GPU implementation wise we have fallen a bit behind due to running into some issues figuring out how to compile CUDA code locally. The naive GPU implementation has been written, but we haven’t gotten a chance to test it just yet. However, we should have recently figured out the compile issues so progress shouldn’t be blocked.
We believe the core deliverables stated in the proposal are all reachable, though we will probably not extend our implementation to 3D. The other stretch goal that we have (the one about exploring optimizations unique to the fluid simulation problem) is kind of already partially fulfilled since partitioning the simulation space into a grid was one of the optimizations.

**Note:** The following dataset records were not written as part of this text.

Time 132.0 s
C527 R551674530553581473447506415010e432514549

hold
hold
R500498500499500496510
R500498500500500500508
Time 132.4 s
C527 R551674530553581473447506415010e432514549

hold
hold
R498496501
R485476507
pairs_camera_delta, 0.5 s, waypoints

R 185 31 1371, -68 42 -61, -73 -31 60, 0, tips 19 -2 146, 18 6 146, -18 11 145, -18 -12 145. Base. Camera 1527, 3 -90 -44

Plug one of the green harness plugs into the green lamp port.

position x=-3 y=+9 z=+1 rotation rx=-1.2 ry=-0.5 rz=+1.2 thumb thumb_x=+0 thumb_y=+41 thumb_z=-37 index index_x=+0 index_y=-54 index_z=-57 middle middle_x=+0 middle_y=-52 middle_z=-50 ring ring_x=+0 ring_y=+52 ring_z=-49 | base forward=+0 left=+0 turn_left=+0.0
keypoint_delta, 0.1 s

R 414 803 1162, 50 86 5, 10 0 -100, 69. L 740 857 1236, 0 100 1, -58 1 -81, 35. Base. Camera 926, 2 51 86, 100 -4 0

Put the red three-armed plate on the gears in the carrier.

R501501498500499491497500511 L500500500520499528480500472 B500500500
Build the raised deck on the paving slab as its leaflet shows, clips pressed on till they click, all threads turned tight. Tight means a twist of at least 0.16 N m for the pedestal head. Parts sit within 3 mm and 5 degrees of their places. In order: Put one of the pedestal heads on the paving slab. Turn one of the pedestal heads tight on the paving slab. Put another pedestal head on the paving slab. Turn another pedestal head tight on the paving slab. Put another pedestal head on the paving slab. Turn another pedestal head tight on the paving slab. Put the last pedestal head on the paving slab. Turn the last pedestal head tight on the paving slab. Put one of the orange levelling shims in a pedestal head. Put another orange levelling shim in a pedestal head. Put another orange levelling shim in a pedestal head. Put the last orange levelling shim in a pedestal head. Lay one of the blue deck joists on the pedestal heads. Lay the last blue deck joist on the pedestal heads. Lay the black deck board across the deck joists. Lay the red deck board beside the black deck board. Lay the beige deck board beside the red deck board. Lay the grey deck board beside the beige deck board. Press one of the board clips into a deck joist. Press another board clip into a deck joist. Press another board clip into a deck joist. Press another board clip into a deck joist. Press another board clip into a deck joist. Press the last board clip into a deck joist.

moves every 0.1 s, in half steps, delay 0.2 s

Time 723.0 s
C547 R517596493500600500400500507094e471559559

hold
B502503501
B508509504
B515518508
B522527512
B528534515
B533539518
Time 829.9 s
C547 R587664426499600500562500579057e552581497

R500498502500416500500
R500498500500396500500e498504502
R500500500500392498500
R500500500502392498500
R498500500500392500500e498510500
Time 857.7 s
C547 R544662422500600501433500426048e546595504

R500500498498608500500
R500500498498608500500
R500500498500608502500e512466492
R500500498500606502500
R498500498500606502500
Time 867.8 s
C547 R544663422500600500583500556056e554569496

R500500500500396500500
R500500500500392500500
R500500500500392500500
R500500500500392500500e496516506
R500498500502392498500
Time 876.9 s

We will have a demo showcasing an interactive application where one can test out different kinds of parallelism and see the fluid simulation happen in real time. There will be real time graphs showing profiled frame times and static graph showing cache locality or profiled statistics.
CPU Results
Particle Count: 40K
Acceleration Method: spatial compact hashing
Video Speedup: 4x
You can see the renderer starts off fast, but when particles clump together, it gets really slow (somewhere in the middle of the video). This is most likely due to load imbalance. We will tackle this using cost zones and fine grained parallelism.
| Timeline | Todo |
| ——– | —- |
| Mar 26 - Mar 30 (Week 0) | Setup basic application framework and renderer.
Port sequential code.
Setup timing functions. |
| Mar 31 - Apr 6 (Week 1) | Implement naive CPU solver.Implement GPU solver. |
| Apr 7 - April 13 (Week 2) | Spatial binning. |
| Apr 14 - Apr 15 (Week 3) (Milestone Report due) | Gather analytic data.
Write report. |
| Apr 16 - Apr 20 (Week 3) | Week 3.1: Explore fine grained parallelism with OpenMP tasks and cost zones. (Hank)
Week 3.1: GPU solver with naive per particle parallelism (Jingxuan)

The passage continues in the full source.